For tech companies
AI for tech companies in Switzerland
Coding copilots, RAG systems, on-prem LLMs for software houses that do not want to send their codebase to OpenAI.
- On-prem on ThinkStation PGX (128 GB)
- Ollama + Open-WebUI
- Xinity Engine optional
- revDPA + IP protection
- CHF 2,200 / day
You lead a tech team. Your engineers use Cursor, Claude Code, Copilot. Some paid by the company, some privately. Your codebase contains IP that must not end up in US cloud logs.
Marketing consultancies offer "AI workshops" that bring nothing, because their consultants do not know the stack. We are different. We know Ollama, vLLM, llama.cpp, Open-WebUI, n8n. We build local LLM setups on a Lenovo ThinkStation PGX at your site, integrate them into your engineering workflows and show how a coding copilot works that does not phone home with your code.

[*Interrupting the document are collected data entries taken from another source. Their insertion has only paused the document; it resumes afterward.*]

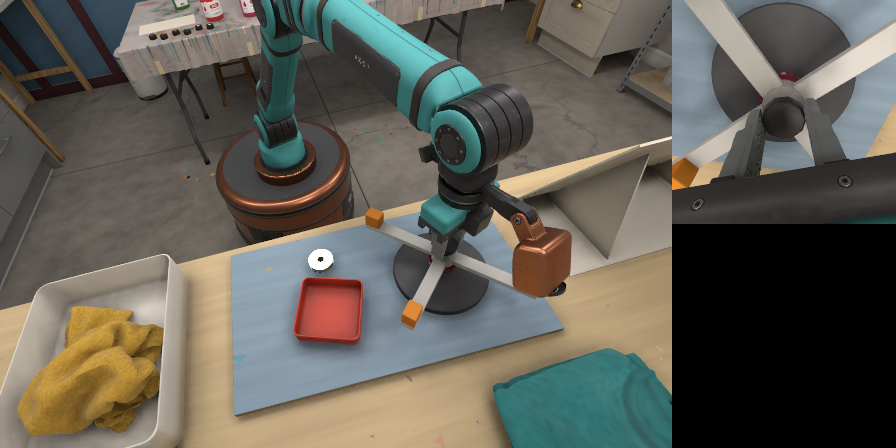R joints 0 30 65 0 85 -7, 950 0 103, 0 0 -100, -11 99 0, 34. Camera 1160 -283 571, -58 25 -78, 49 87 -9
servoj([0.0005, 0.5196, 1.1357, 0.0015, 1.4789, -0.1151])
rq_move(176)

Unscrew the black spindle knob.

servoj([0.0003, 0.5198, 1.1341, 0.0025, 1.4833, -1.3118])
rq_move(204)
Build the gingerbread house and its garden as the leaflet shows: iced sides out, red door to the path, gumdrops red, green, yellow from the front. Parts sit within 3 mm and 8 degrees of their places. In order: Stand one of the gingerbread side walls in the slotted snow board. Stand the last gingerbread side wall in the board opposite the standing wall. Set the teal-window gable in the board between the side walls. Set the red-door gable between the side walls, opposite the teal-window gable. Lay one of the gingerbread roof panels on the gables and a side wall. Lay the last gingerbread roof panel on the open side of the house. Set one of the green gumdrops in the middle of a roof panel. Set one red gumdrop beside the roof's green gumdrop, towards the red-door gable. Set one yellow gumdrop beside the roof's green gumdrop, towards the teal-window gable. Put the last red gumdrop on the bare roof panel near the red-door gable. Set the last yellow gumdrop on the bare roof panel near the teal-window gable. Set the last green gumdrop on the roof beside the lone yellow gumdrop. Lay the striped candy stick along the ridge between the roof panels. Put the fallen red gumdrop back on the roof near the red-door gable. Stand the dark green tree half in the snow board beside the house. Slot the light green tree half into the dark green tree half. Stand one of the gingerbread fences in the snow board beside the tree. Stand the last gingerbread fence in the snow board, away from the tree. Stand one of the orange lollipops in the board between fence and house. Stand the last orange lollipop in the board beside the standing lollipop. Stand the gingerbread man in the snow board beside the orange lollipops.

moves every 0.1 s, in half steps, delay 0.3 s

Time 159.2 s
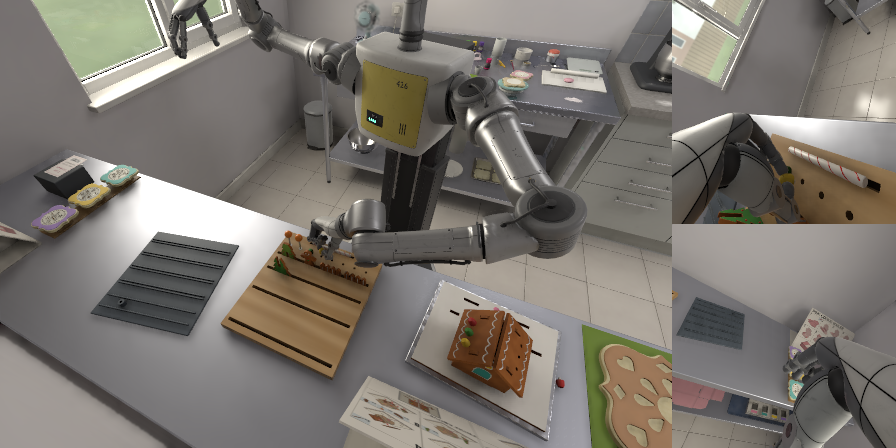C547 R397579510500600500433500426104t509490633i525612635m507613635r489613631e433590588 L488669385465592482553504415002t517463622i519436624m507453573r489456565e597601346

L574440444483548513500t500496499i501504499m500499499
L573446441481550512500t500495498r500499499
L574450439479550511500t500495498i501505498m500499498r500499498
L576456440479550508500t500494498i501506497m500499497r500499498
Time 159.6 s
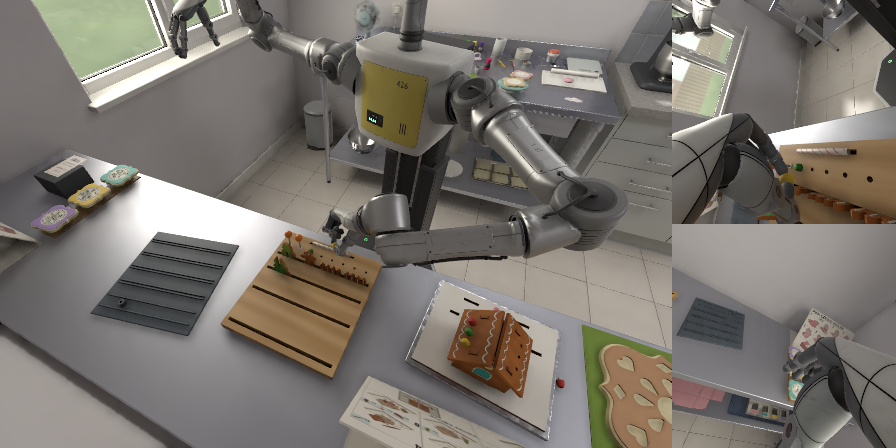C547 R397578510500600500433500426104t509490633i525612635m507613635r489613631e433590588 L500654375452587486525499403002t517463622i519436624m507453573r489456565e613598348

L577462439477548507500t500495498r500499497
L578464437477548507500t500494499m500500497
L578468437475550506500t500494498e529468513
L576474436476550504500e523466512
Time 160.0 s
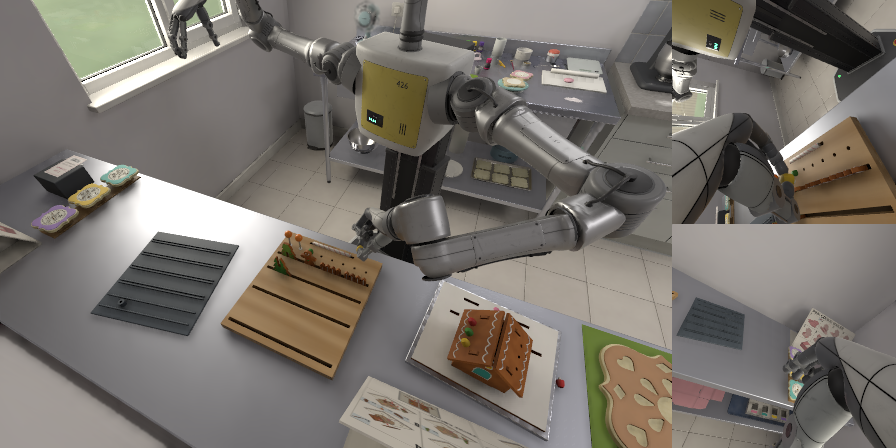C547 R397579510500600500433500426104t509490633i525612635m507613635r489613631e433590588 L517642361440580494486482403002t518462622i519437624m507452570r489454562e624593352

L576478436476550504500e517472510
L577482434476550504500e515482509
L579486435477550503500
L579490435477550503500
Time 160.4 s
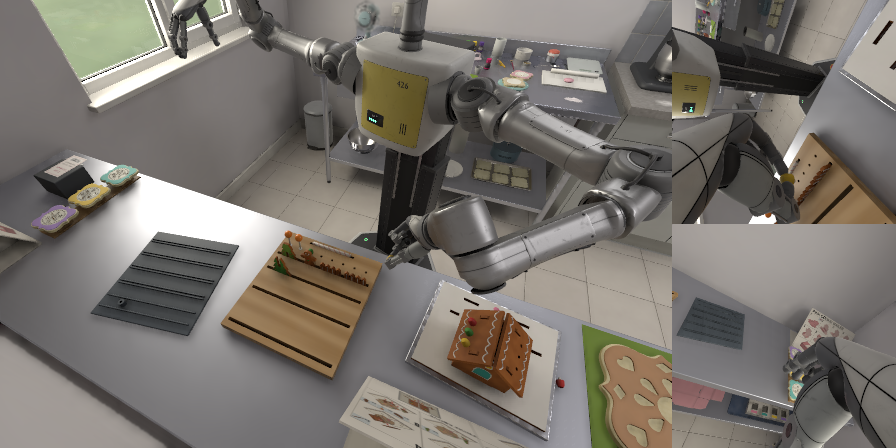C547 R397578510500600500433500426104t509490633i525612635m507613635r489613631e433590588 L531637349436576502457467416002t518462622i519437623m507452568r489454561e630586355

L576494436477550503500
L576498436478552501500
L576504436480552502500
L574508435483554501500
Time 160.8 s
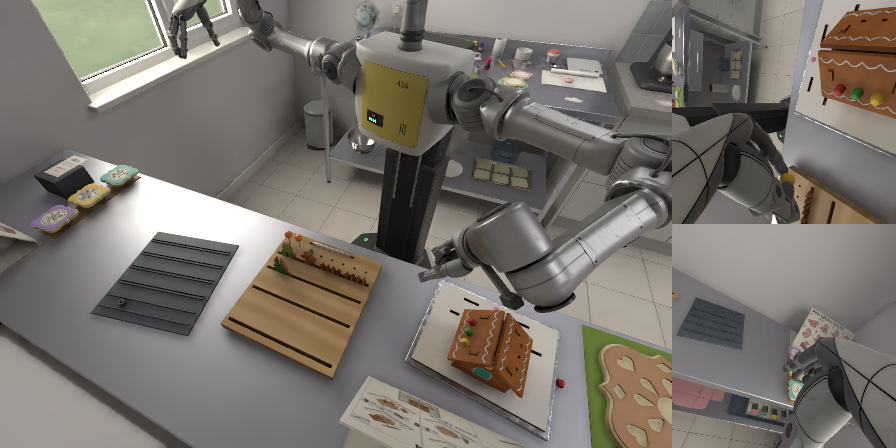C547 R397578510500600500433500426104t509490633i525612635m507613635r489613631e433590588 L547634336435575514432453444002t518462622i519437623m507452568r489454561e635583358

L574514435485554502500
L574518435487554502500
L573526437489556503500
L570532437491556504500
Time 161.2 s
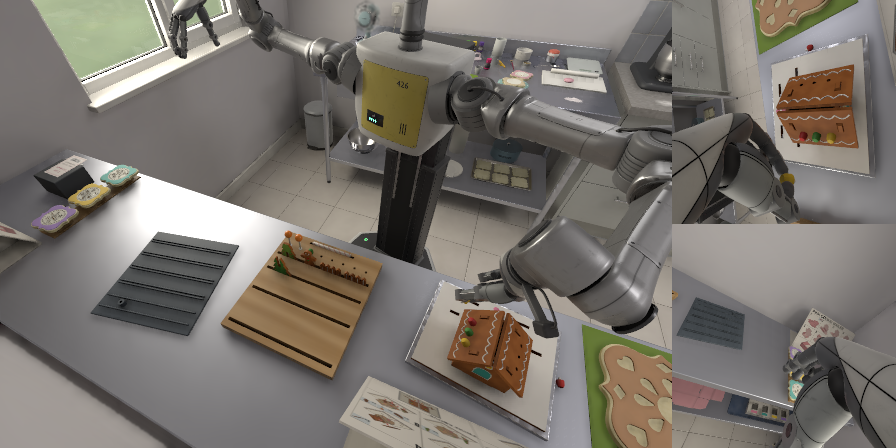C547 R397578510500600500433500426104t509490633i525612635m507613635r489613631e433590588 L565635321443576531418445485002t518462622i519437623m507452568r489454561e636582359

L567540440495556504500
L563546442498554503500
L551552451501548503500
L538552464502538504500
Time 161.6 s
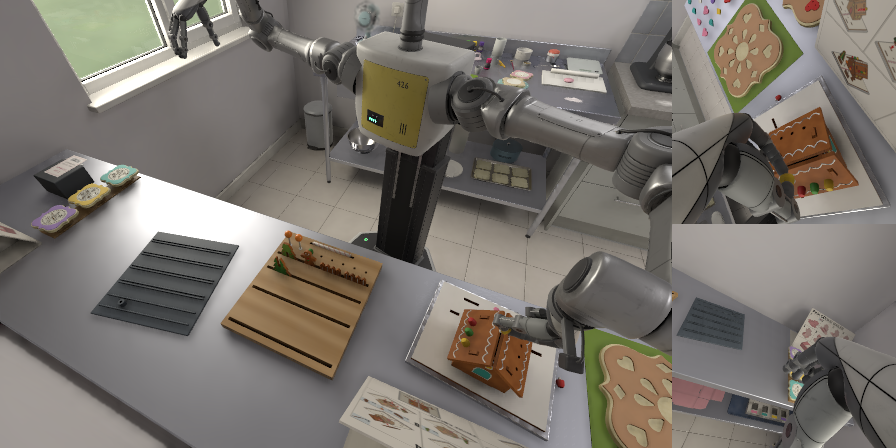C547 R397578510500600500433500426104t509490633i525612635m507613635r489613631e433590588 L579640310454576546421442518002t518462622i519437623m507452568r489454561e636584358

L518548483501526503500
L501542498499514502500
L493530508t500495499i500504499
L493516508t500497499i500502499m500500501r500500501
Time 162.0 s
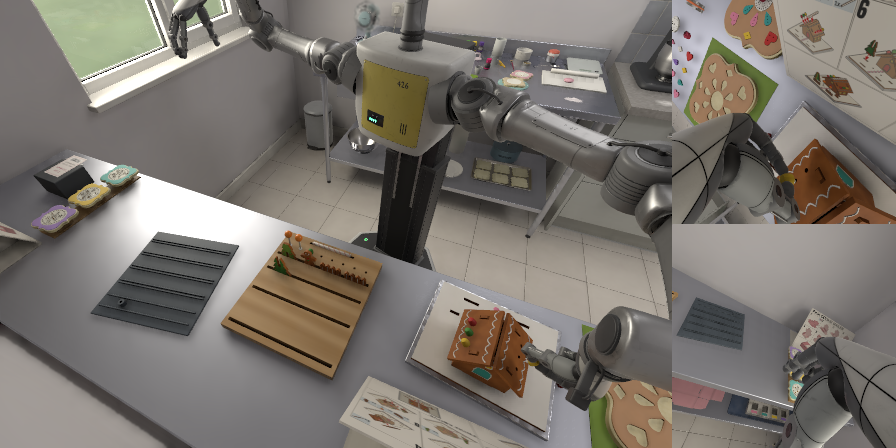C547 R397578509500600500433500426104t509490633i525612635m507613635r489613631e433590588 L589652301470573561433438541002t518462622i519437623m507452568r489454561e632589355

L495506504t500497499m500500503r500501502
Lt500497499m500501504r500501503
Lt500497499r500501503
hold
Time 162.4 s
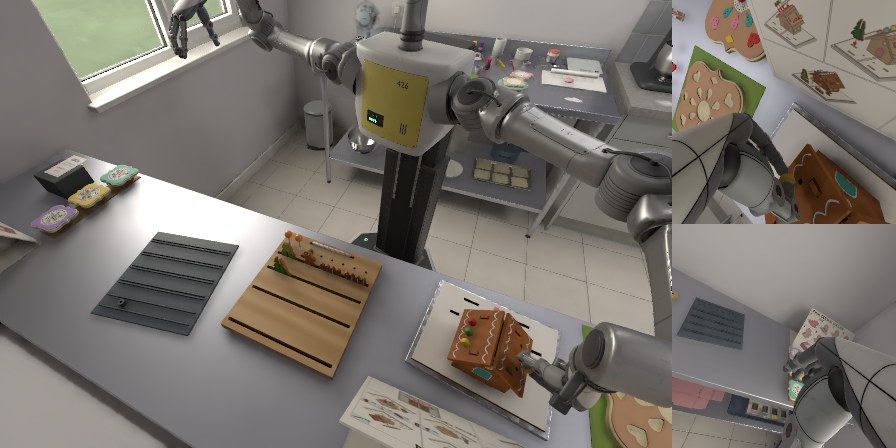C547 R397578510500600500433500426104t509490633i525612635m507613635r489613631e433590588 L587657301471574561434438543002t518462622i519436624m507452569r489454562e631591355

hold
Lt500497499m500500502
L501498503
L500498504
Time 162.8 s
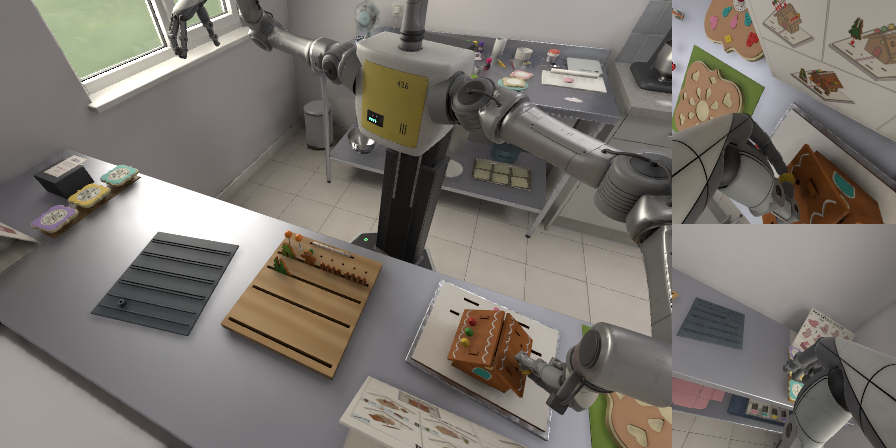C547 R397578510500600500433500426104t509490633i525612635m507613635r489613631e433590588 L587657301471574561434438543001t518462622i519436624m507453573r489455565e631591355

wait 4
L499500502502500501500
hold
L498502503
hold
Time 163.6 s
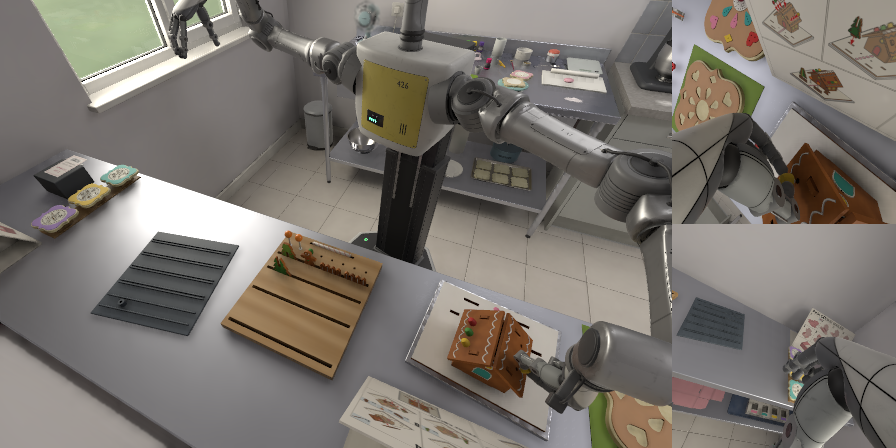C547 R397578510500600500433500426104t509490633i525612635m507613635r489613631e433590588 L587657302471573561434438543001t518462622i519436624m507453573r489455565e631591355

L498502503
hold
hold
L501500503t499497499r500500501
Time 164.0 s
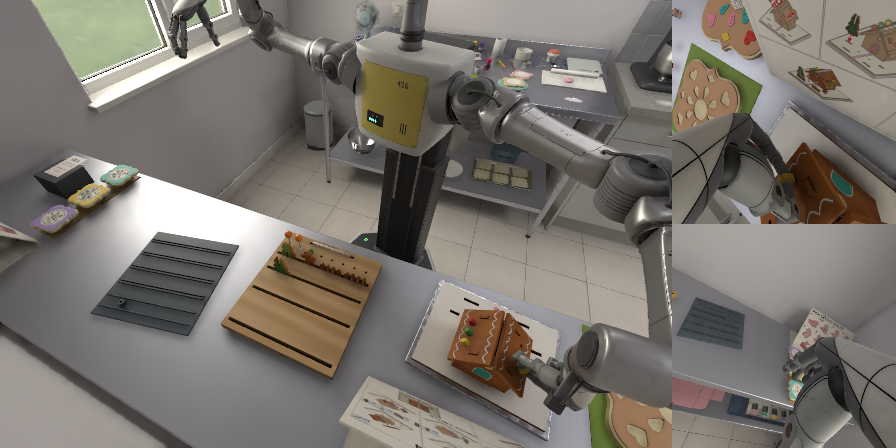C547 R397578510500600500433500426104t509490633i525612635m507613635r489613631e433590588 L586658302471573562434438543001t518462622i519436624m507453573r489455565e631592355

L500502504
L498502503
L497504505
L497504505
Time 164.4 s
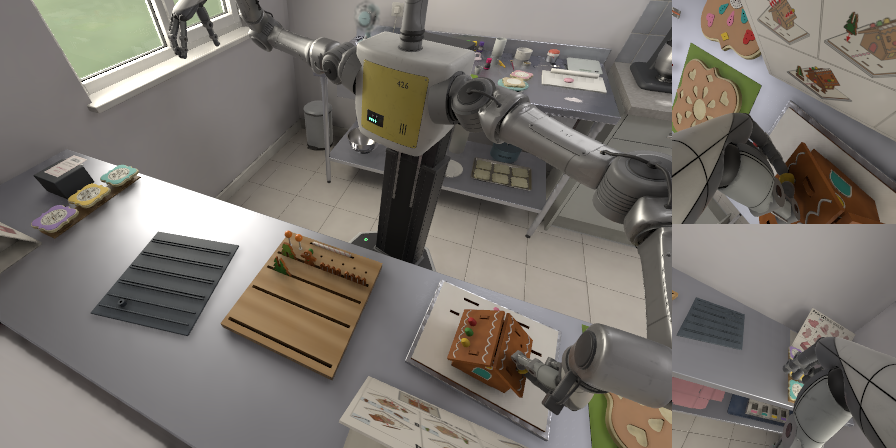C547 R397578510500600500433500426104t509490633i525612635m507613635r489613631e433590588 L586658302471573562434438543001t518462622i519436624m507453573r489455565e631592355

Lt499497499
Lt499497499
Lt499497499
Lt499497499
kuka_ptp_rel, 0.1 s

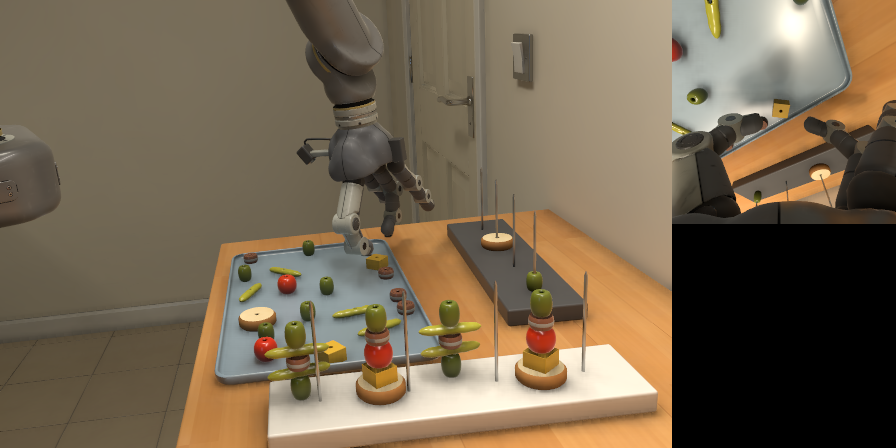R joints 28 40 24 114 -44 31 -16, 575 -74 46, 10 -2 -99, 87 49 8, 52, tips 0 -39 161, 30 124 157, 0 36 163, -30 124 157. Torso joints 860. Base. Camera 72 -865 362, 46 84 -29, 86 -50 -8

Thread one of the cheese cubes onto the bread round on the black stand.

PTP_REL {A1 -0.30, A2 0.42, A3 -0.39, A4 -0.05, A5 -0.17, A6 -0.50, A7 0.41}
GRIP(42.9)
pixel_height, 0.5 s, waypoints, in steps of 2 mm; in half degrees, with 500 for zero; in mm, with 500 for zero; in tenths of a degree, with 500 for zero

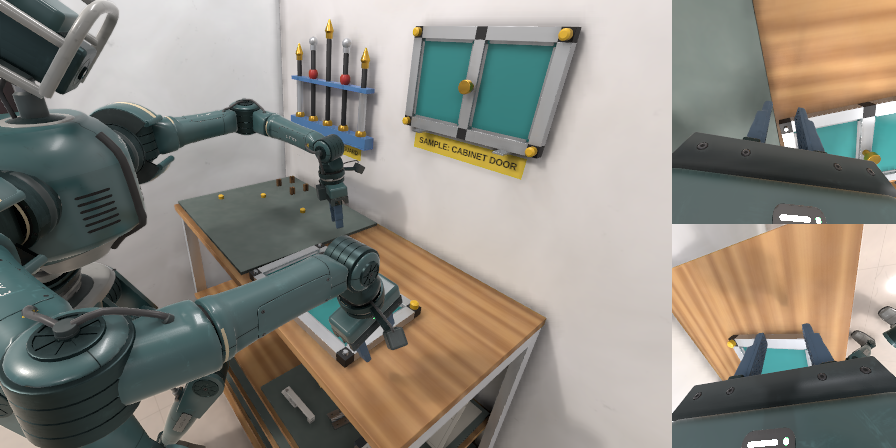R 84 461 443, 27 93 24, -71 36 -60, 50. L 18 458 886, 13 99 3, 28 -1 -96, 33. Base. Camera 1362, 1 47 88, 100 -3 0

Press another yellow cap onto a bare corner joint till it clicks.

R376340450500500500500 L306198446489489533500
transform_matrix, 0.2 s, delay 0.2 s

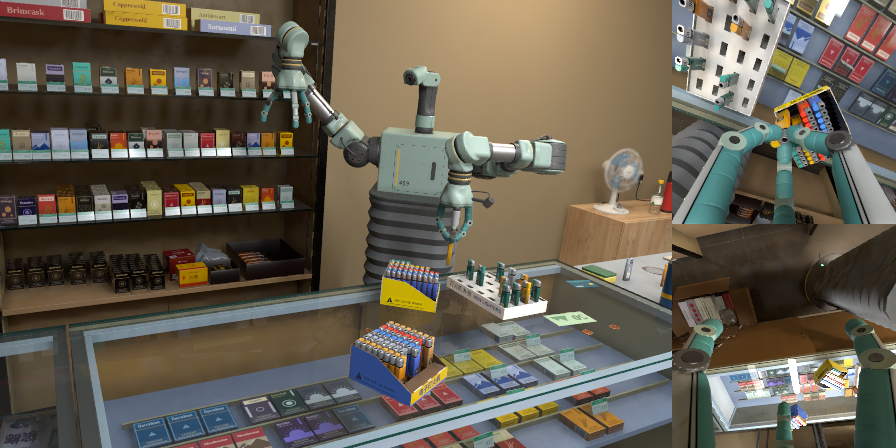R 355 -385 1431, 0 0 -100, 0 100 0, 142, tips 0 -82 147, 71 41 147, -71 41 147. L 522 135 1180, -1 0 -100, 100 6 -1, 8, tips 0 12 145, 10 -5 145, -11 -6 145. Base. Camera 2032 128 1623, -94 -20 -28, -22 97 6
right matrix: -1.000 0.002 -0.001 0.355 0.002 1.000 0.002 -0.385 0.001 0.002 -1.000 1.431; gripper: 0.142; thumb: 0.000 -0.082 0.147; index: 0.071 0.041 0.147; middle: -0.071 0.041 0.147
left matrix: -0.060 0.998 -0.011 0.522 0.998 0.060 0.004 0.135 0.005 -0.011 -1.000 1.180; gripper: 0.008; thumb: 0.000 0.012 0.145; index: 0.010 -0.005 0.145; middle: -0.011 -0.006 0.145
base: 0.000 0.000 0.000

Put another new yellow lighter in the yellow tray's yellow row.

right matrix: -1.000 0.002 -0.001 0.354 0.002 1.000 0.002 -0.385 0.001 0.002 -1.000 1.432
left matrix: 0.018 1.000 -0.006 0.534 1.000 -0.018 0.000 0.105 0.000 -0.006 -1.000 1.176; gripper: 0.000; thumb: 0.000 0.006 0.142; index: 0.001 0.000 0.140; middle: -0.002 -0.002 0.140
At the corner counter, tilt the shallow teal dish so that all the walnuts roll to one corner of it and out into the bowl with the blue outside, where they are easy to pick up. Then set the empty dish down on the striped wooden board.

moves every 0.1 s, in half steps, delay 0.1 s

Three typical tech-team use cases
| Use case | Stack |
|---|---|
| Code-aware assistant without cloud egress | Ollama host model + RAG on repository index + IDE extension or chat UI |
| PR review bot for security-relevant code | Self-hosted LLM + Git webhook + custom prompt layer |
| Internal knowledge bot over Confluence/Notion/Sharepoint | Ollama + Open-WebUI + RAG pipeline |
Why Waldsee instead of a big-cloud consultancy
We understand why a software shop with IP-sensitive code cannot "just take OpenAI". We have set up the open-source stack ourselves, not just read about it. And we say honestly when cloud AI is enough. And when it is not.
Hardware: ThinkStation PGX in the tech team
The Lenovo ThinkStation PGX with NVIDIA GB10 Grace Blackwell superchip and 128 GB unified memory is the hardware base for serious LLM inference in the tech team. It covers typical engineering teams (5–40 devs) and runs with Ollama as engine and Open-WebUI as UI. On request we add the Xinity Engine as an orchestration layer if you want an EU-sovereign software stack.
Common questions
Which models run sensibly on a ThinkStation PGX?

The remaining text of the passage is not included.